可选地,在其中一些实施方式中,步骤301中,可以对第二图像中的至少一个目标的检测框进行跟踪,得到第一图像中的至少一个目标与第二图像中的至少一个目标之间的对应关系。
基于本实施例,可以通过对目标的检测框进行跟踪的方式,得到不同图像中目标之间的对应关系。
图5是本公开再一示例性实施例提供的对目标的运动信息进行检测的方法的流程示意图。如图5所示,在另一些实施方式中,步骤301可包括如下步骤:
步骤3011,获取第二图像到第一图像的光流信息。
本公开实施例中,光流信息用于表示视频或图像序列中图像之间像素点的运动或时序信息。第二图像到第一图像的光流信息,即第二图像到第一图像中的像素的二维运动场,用于表示第二图像中的像素点移动到第一图像中的移动情况。在其中一些实施方式中,可以利用视觉技术,例如,利用开源计算机视觉库(Open Source Computer Vision Library,OpenCV)方式,例如,将第二图像和第一图像输入基于OpenCV的模型中,由该模型输出第二图像和第一图像之间的光流信息。
步骤3012,分别针对第二图像中的至少一个目标中各目标的检测框,基于光流信息和第二图像中的目标的检测框,确定第二图像中的目标的检测框中像素点转移到第一图像中的位置。

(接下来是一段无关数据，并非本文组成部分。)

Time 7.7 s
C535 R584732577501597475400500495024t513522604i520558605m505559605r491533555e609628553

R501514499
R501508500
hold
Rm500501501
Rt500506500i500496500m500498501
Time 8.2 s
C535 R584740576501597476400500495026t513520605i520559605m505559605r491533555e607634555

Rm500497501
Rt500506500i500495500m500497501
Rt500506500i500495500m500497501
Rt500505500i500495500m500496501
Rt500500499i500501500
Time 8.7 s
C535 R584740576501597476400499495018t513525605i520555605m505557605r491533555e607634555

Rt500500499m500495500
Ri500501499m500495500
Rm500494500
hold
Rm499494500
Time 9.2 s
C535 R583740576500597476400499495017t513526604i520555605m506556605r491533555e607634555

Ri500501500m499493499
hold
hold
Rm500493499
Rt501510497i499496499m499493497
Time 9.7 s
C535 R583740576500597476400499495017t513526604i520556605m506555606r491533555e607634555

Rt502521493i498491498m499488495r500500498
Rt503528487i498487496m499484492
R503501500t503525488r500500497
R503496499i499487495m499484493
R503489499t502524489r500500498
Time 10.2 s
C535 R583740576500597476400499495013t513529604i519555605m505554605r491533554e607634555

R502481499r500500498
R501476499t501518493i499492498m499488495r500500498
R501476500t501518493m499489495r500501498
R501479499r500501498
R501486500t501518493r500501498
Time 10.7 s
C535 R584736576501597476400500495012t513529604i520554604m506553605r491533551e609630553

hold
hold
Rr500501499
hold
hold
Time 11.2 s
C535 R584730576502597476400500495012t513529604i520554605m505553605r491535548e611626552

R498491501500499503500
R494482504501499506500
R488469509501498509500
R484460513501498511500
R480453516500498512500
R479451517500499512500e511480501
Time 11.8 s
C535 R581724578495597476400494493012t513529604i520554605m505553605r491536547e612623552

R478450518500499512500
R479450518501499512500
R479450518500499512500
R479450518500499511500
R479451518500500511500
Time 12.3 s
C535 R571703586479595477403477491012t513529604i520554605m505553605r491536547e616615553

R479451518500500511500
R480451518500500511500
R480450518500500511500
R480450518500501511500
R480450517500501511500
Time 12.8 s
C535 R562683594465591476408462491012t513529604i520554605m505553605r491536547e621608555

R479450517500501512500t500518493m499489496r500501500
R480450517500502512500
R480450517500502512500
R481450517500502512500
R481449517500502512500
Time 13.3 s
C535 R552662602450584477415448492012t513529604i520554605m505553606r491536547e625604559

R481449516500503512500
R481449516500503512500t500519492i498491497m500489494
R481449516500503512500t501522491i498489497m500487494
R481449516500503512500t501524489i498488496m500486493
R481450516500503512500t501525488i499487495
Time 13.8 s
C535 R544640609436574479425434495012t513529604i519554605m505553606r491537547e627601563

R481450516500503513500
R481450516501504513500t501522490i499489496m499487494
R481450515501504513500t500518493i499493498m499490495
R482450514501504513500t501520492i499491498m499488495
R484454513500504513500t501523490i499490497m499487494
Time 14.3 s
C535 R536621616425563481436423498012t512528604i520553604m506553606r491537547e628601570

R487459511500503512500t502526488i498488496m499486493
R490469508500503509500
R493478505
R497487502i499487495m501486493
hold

步骤3013,获取第二图像中的目标的检测框中像素点转移到第一图像中的位置的集合与第一图像中的各检测框之间的交并比(Intersection over Union,IoU),即该集合与第一图像中的各检测框之间的覆盖比例。
可选地,在其中一些实施方式中,可以获取上述集合与第一图像中的各检测框之间的交集I、上述集合与第一图像中的各检测框之间的并集U,分别计算上述集合与第一图像中的各检测框之间的交集I与并集U之间的比值,作为集合与第一图像中的各检测框之间的覆盖比例。
步骤3014,建立第二图像中的目标与第一图像中交并比最大的检测框对应目标之间的对应关系,即以该第一图像中交并比最大的检测框对应目标作为该第二图像中的目标对应的目标。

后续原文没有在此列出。